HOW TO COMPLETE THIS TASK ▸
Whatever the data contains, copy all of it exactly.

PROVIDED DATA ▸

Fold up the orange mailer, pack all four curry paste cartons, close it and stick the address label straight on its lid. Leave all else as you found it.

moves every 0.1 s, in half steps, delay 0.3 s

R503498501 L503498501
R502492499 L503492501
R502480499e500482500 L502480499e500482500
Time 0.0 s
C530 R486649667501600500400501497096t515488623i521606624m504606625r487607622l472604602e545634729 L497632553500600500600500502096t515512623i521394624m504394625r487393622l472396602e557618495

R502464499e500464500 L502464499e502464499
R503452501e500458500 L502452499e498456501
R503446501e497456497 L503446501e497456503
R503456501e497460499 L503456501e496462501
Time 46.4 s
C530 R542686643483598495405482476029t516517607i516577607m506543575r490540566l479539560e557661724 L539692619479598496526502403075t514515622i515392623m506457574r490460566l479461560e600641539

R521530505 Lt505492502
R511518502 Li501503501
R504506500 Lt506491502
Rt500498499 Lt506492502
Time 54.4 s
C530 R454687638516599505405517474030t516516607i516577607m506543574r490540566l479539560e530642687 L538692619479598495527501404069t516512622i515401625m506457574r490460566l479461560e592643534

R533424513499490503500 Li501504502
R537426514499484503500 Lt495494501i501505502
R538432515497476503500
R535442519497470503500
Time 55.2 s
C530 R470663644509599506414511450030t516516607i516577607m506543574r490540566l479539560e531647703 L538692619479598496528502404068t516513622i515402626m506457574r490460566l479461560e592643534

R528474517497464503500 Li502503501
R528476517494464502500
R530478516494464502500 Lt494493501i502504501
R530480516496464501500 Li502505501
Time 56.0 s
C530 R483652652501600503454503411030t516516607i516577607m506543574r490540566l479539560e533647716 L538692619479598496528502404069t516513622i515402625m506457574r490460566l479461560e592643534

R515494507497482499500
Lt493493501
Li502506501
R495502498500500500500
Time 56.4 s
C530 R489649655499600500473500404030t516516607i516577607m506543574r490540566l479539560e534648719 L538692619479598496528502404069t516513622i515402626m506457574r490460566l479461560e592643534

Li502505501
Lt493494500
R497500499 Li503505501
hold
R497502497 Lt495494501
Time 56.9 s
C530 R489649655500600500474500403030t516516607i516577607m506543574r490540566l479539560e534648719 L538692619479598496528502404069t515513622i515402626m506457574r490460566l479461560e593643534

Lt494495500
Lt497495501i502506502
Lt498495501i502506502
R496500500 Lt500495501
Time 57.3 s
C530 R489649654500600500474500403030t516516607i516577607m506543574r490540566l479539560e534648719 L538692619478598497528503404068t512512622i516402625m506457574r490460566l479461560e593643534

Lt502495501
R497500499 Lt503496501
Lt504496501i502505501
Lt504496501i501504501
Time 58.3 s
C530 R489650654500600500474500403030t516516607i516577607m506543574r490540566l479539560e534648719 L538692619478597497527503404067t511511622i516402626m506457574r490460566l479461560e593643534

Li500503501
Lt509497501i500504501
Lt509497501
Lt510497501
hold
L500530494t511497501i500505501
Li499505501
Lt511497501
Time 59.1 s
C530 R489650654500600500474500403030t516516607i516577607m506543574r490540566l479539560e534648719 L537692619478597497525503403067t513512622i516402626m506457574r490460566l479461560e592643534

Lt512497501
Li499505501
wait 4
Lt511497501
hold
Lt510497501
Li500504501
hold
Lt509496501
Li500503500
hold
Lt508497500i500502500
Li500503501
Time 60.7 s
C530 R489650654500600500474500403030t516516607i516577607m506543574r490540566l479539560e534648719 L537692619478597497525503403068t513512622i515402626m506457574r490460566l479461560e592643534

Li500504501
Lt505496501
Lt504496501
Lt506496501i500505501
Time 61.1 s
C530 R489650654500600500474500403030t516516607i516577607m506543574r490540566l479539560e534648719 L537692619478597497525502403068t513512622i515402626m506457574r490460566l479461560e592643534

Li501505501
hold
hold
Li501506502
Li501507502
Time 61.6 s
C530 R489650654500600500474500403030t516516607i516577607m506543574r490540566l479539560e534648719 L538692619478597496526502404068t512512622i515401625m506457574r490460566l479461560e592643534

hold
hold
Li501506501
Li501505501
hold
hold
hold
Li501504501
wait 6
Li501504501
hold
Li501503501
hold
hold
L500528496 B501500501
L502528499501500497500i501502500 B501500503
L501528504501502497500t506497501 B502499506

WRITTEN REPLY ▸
Fold up the orange mailer, pack all four curry paste cartons, close it and stick the address label straight on its lid. Leave all else as you found it.

moves every 0.1 s, in half steps, delay 0.3 s

R503498501 L503498501
R502492499 L503492501
R502480499e500482500 L502480499e500482500
Time 0.0 s
C530 R486649667501600500400501497096t515488623i521606624m504606625r487607622l472604602e545634729 L497632553500600500600500502096t515512623i521394624m504394625r487393622l472396602e557618495

R502464499e500464500 L502464499e502464499
R503452501e500458500 L502452499e498456501
R503446501e497456497 L503446501e497456503
R503456501e497460499 L503456501e496462501
Time 46.4 s
C530 R542686643483598495405482476029t516517607i516577607m506543575r490540566l479539560e557661724 L539692619479598496526502403075t514515622i515392623m506457574r490460566l479461560e600641539

R521530505 Lt505492502
R511518502 Li501503501
R504506500 Lt506491502
Rt500498499 Lt506492502
Time 54.4 s
C530 R454687638516599505405517474030t516516607i516577607m506543574r490540566l479539560e530642687 L538692619479598495527501404069t516512622i515401625m506457574r490460566l479461560e592643534

R533424513499490503500 Li501504502
R537426514499484503500 Lt495494501i501505502
R538432515497476503500
R535442519497470503500
Time 55.2 s
C530 R470663644509599506414511450030t516516607i516577607m506543574r490540566l479539560e531647703 L538692619479598496528502404068t516513622i515402626m506457574r490460566l479461560e592643534

R528474517497464503500 Li502503501
R528476517494464502500
R530478516494464502500 Lt494493501i502504501
R530480516496464501500 Li502505501
Time 56.0 s
C530 R483652652501600503454503411030t516516607i516577607m506543574r490540566l479539560e533647716 L538692619479598496528502404069t516513622i515402625m506457574r490460566l479461560e592643534

R515494507497482499500
Lt493493501
Li502506501
R495502498500500500500
Time 56.4 s
C530 R489649655499600500473500404030t516516607i516577607m506543574r490540566l479539560e534648719 L538692619479598496528502404069t516513622i515402626m506457574r490460566l479461560e592643534

Li502505501
Lt493494500
R497500499 Li503505501
hold
R497502497 Lt495494501
Time 56.9 s
C530 R489649655500600500474500403030t516516607i516577607m506543574r490540566l479539560e534648719 L538692619479598496528502404069t515513622i515402626m506457574r490460566l479461560e593643534

Lt494495500
Lt497495501i502506502
Lt498495501i502506502
R496500500 Lt500495501
Time 57.3 s
C530 R489649654500600500474500403030t516516607i516577607m506543574r490540566l479539560e534648719 L538692619478598497528503404068t512512622i516402625m506457574r490460566l479461560e593643534

Lt502495501
R497500499 Lt503496501
Lt504496501i502505501
Lt504496501i501504501
Time 58.3 s
C530 R489650654500600500474500403030t516516607i516577607m506543574r490540566l479539560e534648719 L538692619478597497527503404067t511511622i516402626m506457574r490460566l479461560e593643534

Li500503501
Lt509497501i500504501
Lt509497501
Lt510497501
hold
L500530494t511497501i500505501
Li499505501
Lt511497501
Time 59.1 s
C530 R489650654500600500474500403030t516516607i516577607m506543574r490540566l479539560e534648719 L537692619478597497525503403067t513512622i516402626m506457574r490460566l479461560e592643534

Lt512497501
Li499505501
wait 4
Lt511497501
hold
Lt510497501
Li500504501
hold
Lt509496501
Li500503500
hold
Lt508497500i500502500
Li500503501
Time 60.7 s
C530 R489650654500600500474500403030t516516607i516577607m506543574r490540566l479539560e534648719 L537692619478597497525503403068t513512622i515402626m506457574r490460566l479461560e592643534

Li500504501
Lt505496501
Lt504496501
Lt506496501i500505501
Time 61.1 s
C530 R489650654500600500474500403030t516516607i516577607m506543574r490540566l479539560e534648719 L537692619478597497525502403068t513512622i515402626m506457574r490460566l479461560e592643534

Li501505501
hold
hold
Li501506502
Li501507502
Time 61.6 s
C530 R489650654500600500474500403030t516516607i516577607m506543574r490540566l479539560e534648719 L538692619478597496526502404068t512512622i515401625m506457574r490460566l479461560e592643534

hold
hold
Li501506501
Li501505501
hold
hold
hold
Li501504501
wait 6
Li501504501
hold
Li501503501
hold
hold
L500528496 B501500501
L502528499501500497500i501502500 B501500503
L501528504501502497500t506497501 B502499506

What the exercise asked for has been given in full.